By: Officer Jermaine Galloway, aka Tall Cop Says Stop
(Originally Featured in Campus Safety Magazine, January/February 2016 Issue)
Vape pens are sweeping the country, but what we are quickly finding out (and many people still don’t know) is what is actually inside those vape pens. First, there are no absolutes when you talk about a vape pen or e- cigarette. There are vapes that work for nicotine, flavored oils without nicotine, marijuana and even synthetics. Many people are vaping marijuana, right in front of you, and you may have no idea. Therein lies the rub.
Now, we are not saying that everyone is smoking drugs out of vape pens. However, a lot of law enforcement officers are finding that many are using them for drugs.
WHAT’S INSIDE THAT PEN?
Last year in the January/February issue of Campus Safety magazine, I wrote an article on the use of marijuana concentrates and their popularity. Marijuana concentrates and vape pens are the perfect marriage. Concentrates come in oil, wax or crystal form, and the current version of vape pens can work for all three.
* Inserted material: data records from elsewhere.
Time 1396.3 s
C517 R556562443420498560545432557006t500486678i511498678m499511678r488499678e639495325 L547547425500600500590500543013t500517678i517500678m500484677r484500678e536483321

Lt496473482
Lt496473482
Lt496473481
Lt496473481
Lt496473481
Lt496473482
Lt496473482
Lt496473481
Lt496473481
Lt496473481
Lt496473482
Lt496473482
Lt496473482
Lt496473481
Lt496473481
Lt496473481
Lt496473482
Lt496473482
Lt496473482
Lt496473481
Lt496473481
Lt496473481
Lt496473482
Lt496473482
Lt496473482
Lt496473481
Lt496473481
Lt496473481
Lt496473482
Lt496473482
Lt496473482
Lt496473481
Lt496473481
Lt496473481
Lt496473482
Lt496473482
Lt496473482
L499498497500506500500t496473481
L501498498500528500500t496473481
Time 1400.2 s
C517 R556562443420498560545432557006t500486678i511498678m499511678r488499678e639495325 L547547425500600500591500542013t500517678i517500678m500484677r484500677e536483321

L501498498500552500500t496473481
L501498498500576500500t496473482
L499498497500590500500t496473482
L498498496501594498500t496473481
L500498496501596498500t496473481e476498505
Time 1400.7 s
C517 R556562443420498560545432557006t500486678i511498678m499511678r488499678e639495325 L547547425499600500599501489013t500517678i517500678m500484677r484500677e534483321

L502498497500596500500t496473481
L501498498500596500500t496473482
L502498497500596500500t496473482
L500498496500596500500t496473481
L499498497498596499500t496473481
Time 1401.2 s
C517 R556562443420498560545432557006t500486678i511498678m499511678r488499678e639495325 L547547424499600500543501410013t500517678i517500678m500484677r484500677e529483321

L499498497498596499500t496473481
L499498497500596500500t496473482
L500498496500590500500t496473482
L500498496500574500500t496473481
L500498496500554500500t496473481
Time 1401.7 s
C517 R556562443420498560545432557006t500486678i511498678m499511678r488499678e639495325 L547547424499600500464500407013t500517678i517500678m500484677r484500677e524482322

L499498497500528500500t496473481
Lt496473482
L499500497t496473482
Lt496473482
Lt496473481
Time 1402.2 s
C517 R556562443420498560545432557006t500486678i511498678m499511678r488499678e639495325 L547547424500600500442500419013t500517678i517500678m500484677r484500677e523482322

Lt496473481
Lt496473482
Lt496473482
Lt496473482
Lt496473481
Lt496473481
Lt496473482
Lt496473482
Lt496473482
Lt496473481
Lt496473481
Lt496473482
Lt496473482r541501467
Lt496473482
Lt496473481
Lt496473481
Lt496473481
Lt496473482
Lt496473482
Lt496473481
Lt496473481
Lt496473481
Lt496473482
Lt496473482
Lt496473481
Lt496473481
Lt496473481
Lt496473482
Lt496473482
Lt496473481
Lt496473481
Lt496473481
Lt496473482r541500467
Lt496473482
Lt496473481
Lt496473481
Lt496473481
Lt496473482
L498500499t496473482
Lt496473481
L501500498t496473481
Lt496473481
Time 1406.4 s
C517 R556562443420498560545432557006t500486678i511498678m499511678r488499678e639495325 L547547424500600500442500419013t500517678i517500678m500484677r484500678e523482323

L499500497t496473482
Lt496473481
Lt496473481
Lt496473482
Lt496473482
Here is where the hurdles occur. You can’t simply look at someone smoking from a vape pen and know what is inside that they are inhaling from. So, how can you figure out what someone is actually smoking?
First, we need to understand these pens a little better. The baseline when dealing with vape pens is there are NO ABSOLUTES.
When law enforcement officers and the public were first introduced to vape pens, many of us learned an electric device vaporizes a liquid form of nicotine. Many forms of nicotine are found in vape shops, convenience stores, gas stations, grocery outlets, and even alcohol outlets depending on the state.
Many of the pens you see that are being used for nicotine look similar to some of the pens in the drug world and vice/versa.
NO ONE SUSPECTS YOU’RE INHALING A DRUG
Over the last few years, vape pens for drug use have become popular. They can be colorful, small and very discrete, with the latter being a large selling point to these various pens. Imagine: sitting in class, at a stop light next to a police car, in a dance club or even in a movie theater taking a hit of a drug and no one around you even suspects drug use? Or sitting in a class room and the professor turns their back for a few seconds as they write on the dry erase board….meanwhile the person next to you is “vaping” but in actuality are taking a hit of something. What is that something you ask? If it is a drug, there is a good chance, it is marijuana.
So how can this be done and others might not detect it? As mentioned in the previous article, marijuana concentrates can be hard to detect, carry very little odor and are not a green, leafy substance. Once you place these various forms of marijuana into a quality vape pen, that pen can produce little to no odor thereby reducing or eliminating the known odor of marijuana. Furthermore, the user is receiving a stronger high. Also, any odor that is present, and the lingering smell of marijuana, is reduced, again making it hard to detect.
HOW TO DETERMINE WHAT TYPE OF VAPE PEN IS BEING USED
First, you should open it. Inside of the pen you might see a raised wick surrounded by a coil, or a flat coil or just a cylinder. The packed or used residue of the product will be inside these areas.
Wax inside of a vape pen will generally test with law enforcement kits. Also, if the pen had been smoked recently, there sometimes will be the odor of smoked marijuana coming from inside of the pen.
It should be noted that a closed pen, with wax on the inside, will produce very little to no smell. Also, if you choose to open it, I would recommend wearing gloves as you don’t know the extraction method or what else it might contain.
Here are the substances we seem to be finding the most in vape pens during traffic stops, in schools, in hospitals, and in other public places: dry herbal marijuana, marijuana, wax, and marijuana oil.
In the end, vape pens are hard to identify, offer a new way of use, are VERY discrete, produce less of an odor and therefore can make some means of drug use easier to use and more mobile.